Every CATS request and response carries a digital signature that uniquely authenticates its sender and proves the integrity of the message. Specifically, the content of each request and response is encapsulated in a signed action record. Actors may retain a history of action records and transmit them to make provable statements about the behavior of other actors and the validity of their actions. The action history may be integrated into the internal service state.
For example, the CATS storage server links each element or object to the set of client requests that affected it or produced its value. A CATS server may justify its responses by presenting a sequence of cached, signed action records that show how its state resulted from the actions of its clients, starting from its published state at a given point in time, as described below.
Action records are verifiable by any receiver and are non-repudiable by the sender. Importantly, symmetric cryptography approaches, e.g., Message Authentication Codes or SSL, are not sufficient for accountability. Shared keys cannot guarantee non-repudiation of origin or content: any party in possession of the shared key can forge the actions of another using the key.
A CATS server periodically generates a signed digest over its local state. The state storage data structure provides a function for an actor to compute a compact, fixed-size hash over an atomic snapshot of its current state.
Servers publish their digests by including them in their responses to clients and publishing them to an external medium (Section 2.2). Publishing a digest commits the server to a unique view of its state and its history at a specific point in time. The server cannot lie about what its state was at that time without the risk of exposure. Any modification of the state affects the digest; any conflicts with previously published digests are detectable and provable. In particular, the server cannot safely present different views of its state to different clients--a forking attack [17,23]. While nothing prevents the the server from returning different digest values to different clients, clients can detect such misbehavior by comparing digests among themselves or against the published copy.
An epoch is the time interval between generation of two consecutive state digests by some actor. An epoch is committed when the digest of its end-state is published. Epochs are numbered with consecutive timestamp values. To preserve the integrity of the timeline, the computation of each new state digest incorporates the digest from the previous epoch as an input. This form of chaining prevents the service from removing a committed snapshot or adding a new snapshot in the past.
Servers can make provable statements about their states or operations relative to a published digest. A CATS server can generate two kinds of proofs:
Section 3.6 describes these proofs and the data structures that support them in more detail.
A client may request a proof by issuing a challenge on a target oid. The server responds to a challenge with an inclusion proof if the oid was valid, or an exclusion proof if it was not. If the challenge is issued by an actor other than the last writer, an inclusion proof includes a signed copy of the write that generated the object's value.
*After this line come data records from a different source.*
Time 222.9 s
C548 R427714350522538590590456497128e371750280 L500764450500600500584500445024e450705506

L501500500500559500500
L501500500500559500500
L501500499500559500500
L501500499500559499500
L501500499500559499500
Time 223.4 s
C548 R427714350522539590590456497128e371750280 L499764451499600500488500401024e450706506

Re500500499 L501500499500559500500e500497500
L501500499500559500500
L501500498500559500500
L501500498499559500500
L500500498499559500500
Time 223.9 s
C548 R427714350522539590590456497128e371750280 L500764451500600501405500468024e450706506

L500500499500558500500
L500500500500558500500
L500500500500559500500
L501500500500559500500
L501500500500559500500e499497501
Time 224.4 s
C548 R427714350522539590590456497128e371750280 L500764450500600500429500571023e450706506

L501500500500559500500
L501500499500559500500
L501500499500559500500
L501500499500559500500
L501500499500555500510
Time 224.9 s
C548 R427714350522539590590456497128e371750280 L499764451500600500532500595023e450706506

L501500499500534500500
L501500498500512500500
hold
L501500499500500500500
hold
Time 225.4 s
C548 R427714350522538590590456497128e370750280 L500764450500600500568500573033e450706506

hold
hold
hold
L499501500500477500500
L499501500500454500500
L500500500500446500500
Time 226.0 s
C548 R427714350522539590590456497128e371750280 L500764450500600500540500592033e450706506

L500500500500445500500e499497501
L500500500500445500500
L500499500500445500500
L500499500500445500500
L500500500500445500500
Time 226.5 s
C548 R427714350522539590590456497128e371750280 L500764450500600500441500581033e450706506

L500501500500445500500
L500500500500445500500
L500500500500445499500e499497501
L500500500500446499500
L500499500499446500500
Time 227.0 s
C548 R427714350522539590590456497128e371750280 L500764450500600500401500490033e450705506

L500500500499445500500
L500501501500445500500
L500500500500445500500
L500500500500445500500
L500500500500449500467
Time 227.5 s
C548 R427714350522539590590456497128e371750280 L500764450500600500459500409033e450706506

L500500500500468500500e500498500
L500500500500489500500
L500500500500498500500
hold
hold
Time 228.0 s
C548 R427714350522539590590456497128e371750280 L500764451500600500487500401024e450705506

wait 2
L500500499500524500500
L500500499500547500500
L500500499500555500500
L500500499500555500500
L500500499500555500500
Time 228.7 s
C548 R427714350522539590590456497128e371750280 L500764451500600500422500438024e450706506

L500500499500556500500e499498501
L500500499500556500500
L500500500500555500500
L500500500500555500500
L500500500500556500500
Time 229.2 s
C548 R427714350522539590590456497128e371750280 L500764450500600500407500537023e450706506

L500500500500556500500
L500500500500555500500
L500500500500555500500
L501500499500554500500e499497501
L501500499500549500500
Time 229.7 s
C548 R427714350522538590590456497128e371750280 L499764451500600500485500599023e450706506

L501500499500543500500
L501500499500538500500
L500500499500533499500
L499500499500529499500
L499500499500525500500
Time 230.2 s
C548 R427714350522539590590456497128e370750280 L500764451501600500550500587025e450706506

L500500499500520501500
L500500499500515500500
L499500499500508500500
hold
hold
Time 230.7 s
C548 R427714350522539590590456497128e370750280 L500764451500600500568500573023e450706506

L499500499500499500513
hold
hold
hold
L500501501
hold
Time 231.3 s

Challenges enable a client to substantiate any read or write response. A writer can issue a challenge to verify that its write to an oid was incorporated into the server's state for an epoch, as represented in the server's published digest, in a proper way that precludes the server from denying or safely concealing the write at a later time. A reader can issue a challenge to verify that its view of the server's state is consistent with the server's digests, and therefore (by extension) consistent with the views verified by the writers and seen by other readers.
The state of a stored object results from an ordered sequence of writes to the object. Accountability for object values requires that the server and the object's writers agree on and certify a serial order of the writes.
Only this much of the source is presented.